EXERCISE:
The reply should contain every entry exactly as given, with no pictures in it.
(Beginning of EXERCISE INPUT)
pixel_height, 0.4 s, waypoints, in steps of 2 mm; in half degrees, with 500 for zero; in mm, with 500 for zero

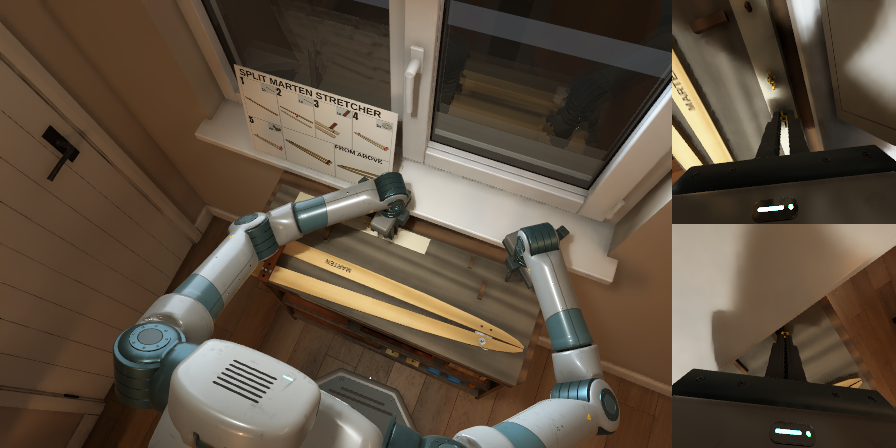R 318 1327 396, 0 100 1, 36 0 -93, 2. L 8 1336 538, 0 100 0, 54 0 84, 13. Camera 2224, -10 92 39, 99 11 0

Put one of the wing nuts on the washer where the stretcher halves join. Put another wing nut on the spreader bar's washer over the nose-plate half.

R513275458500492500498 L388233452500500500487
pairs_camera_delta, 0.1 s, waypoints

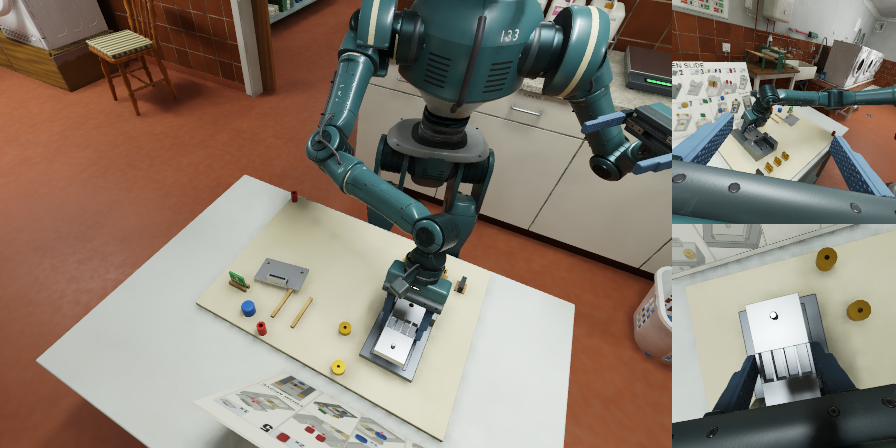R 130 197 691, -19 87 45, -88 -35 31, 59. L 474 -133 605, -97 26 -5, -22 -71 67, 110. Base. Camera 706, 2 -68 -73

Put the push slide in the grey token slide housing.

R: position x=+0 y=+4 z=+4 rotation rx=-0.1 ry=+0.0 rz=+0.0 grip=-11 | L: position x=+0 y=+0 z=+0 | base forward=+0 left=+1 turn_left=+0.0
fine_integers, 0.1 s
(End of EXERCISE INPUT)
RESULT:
pixel_height, 0.4 s, waypoints, in steps of 2 mm; in half degrees, with 500 for zero; in mm, with 500 for zero

R 318 1327 396, 0 100 1, 36 0 -93, 2. L 8 1336 538, 0 100 0, 54 0 84, 13. Camera 2224, -10 92 39, 99 11 0

Put one of the wing nuts on the washer where the stretcher halves join. Put another wing nut on the spreader bar's washer over the nose-plate half.

R513275458500492500498 L388233452500500500487
pairs_camera_delta, 0.1 s, waypoints

R 130 197 691, -19 87 45, -88 -35 31, 59. L 474 -133 605, -97 26 -5, -22 -71 67, 110. Base. Camera 706, 2 -68 -73

Put the push slide in the grey token slide housing.

R: position x=+0 y=+4 z=+4 rotation rx=-0.1 ry=+0.0 rz=+0.0 grip=-11 | L: position x=+0 y=+0 z=+0 | base forward=+0 left=+1 turn_left=+0.0
fine_integers, 0.1 s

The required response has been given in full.